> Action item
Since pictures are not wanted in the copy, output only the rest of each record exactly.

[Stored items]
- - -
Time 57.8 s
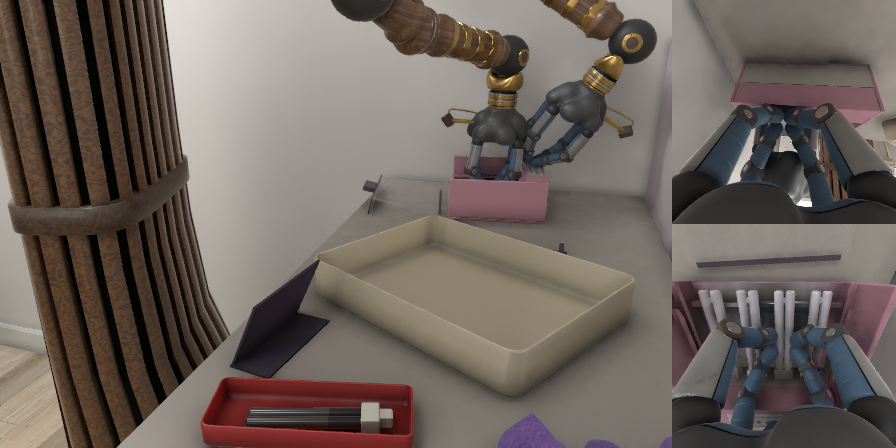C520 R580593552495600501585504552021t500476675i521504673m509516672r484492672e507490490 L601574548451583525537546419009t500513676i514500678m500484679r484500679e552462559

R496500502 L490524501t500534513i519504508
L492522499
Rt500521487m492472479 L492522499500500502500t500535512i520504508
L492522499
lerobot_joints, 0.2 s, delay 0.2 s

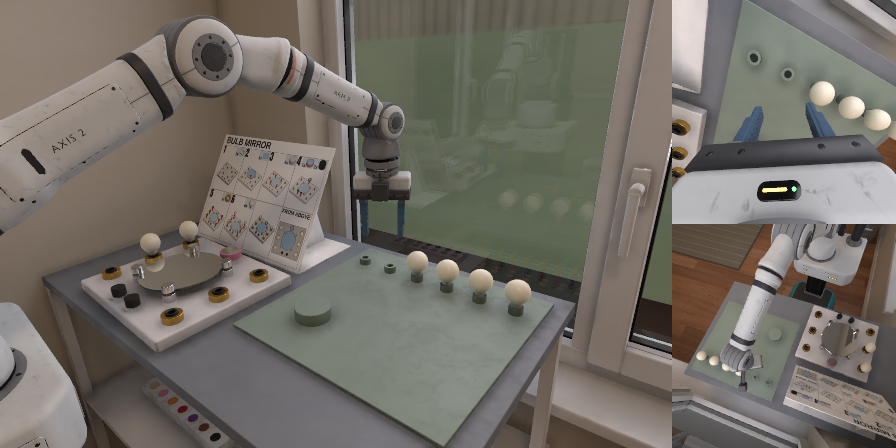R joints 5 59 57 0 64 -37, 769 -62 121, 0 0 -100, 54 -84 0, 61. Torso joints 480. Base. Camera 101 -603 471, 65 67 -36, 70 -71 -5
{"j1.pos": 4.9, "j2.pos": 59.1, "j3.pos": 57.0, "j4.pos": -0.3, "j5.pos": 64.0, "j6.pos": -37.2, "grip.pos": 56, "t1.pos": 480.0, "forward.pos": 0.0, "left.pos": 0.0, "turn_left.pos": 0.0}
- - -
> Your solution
Time 57.8 s
C520 R580593552495600501585504552021t500476675i521504673m509516672r484492672e507490490 L601574548451583525537546419009t500513676i514500678m500484679r484500679e552462559

R496500502 L490524501t500534513i519504508
L492522499
Rt500521487m492472479 L492522499500500502500t500535512i520504508
L492522499
lerobot_joints, 0.2 s, delay 0.2 s

R joints 5 59 57 0 64 -37, 769 -62 121, 0 0 -100, 54 -84 0, 61. Torso joints 480. Base. Camera 101 -603 471, 65 67 -36, 70 -71 -5
{"j1.pos": 4.9, "j2.pos": 59.1, "j3.pos": 57.0, "j4.pos": -0.3, "j5.pos": 64.0, "j6.pos": -37.2, "grip.pos": 56, "t1.pos": 480.0, "forward.pos": 0.0, "left.pos": 0.0, "turn_left.pos": 0.0}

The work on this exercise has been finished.